Furthermore, as it tries to figure out its long-term plan, you have a reliable dividend and a stable revenue stream from the existing fab business that cranks out a host of microchips every year. Sure, the margins aren’t grand … but Intel has adjusted.
Intel is the top chipmaker in the world, bigger than No. 2 Samsung (PINK:SSNLF) and No. 3 Texas Instruments (NASDAQ:TXN) combined. That scale counts for something, and any modest uptick in the overall market is sure to matter at a dominant player like Intel.

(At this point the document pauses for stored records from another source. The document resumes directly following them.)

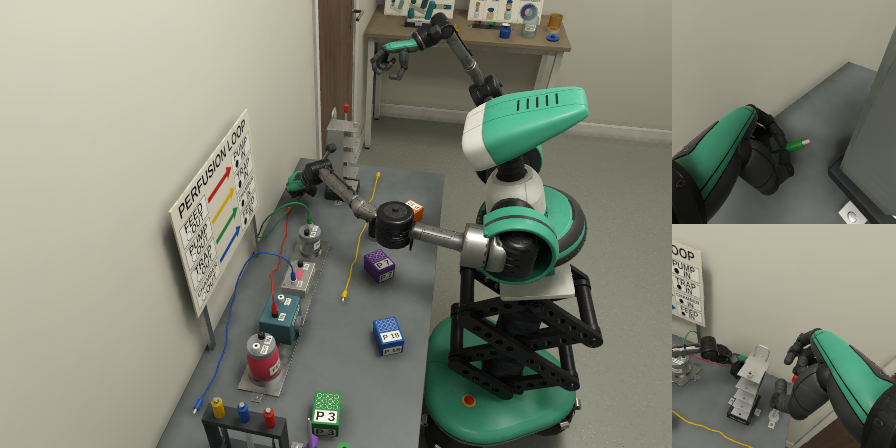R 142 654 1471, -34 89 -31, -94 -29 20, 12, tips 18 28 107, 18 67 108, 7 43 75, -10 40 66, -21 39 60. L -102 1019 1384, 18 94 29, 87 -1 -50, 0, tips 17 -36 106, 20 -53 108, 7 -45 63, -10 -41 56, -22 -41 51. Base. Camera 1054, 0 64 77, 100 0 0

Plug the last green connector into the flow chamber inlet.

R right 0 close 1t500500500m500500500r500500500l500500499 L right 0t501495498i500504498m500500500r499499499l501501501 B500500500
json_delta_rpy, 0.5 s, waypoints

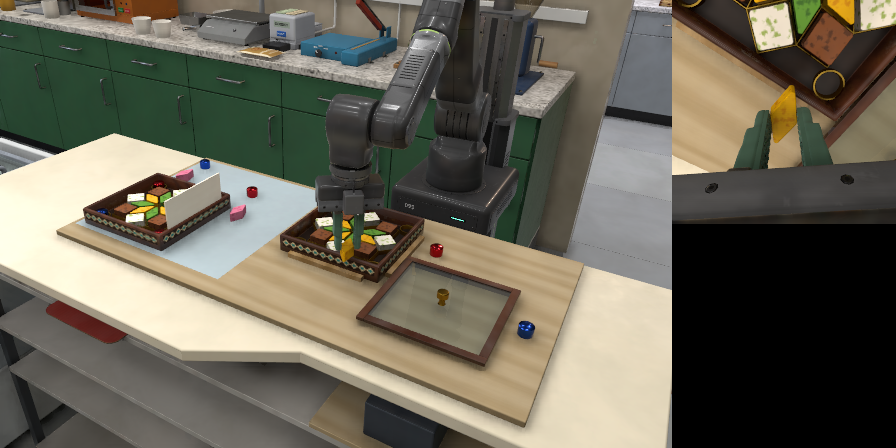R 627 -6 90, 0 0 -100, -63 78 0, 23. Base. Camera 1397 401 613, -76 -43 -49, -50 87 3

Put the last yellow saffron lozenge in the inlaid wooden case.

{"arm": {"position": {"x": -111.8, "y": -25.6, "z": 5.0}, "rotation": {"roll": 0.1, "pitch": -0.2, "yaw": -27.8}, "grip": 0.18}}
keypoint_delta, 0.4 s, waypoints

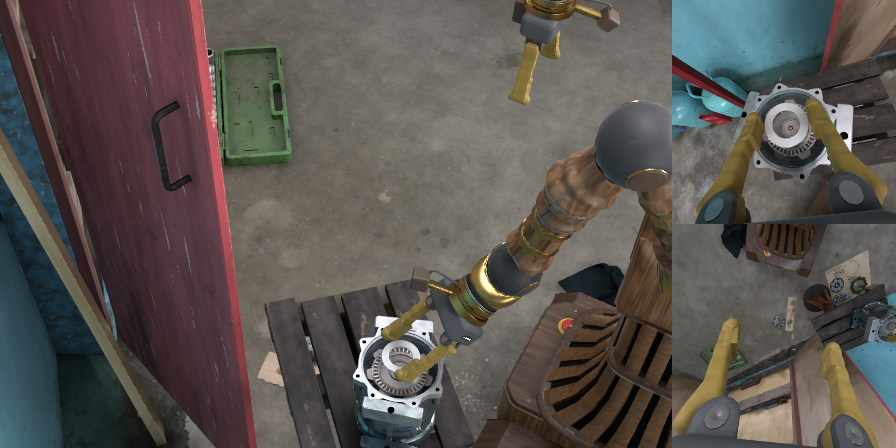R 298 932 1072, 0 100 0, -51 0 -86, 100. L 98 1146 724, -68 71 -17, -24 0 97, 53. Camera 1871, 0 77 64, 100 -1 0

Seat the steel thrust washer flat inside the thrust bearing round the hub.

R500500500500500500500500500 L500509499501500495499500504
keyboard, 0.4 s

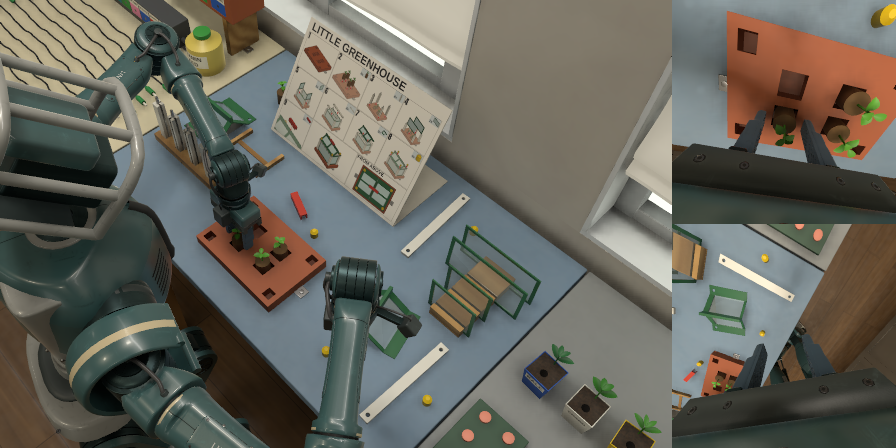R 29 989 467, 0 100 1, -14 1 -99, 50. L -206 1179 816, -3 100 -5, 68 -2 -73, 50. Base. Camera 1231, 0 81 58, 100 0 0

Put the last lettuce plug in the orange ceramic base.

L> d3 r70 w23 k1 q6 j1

Throw in more than $17 billion in cash and investments and operating cash flow of $18.9 billion in fiscal 2012 and you have a well-run company that is not in any serious trouble. Intel stock has a sustainable dividend payout ration of about 40% of earnings, so expect a nice income stream for the long term in this play as well.
- Don’t cry for outgoing CEO Otellini. He’ll make $19 million in his final year. (Mercury News)
- Why it’s crucial for the new guard at Intel to figure out mobile. (Bloomberg TV)
- John Maxfield over at the Fool thinks INTC is a bargain, too. (The Motley Fool)
Jeff Reeves is the editor of InvestorPlace.com and the author of “The Frugal Investor’s Guide to Finding Great Stocks.” Write him at firstname.lastname@example.org or follow him on Twitter via @JeffReevesIP. As of this writing, he did not own a position in any of the stocks named here.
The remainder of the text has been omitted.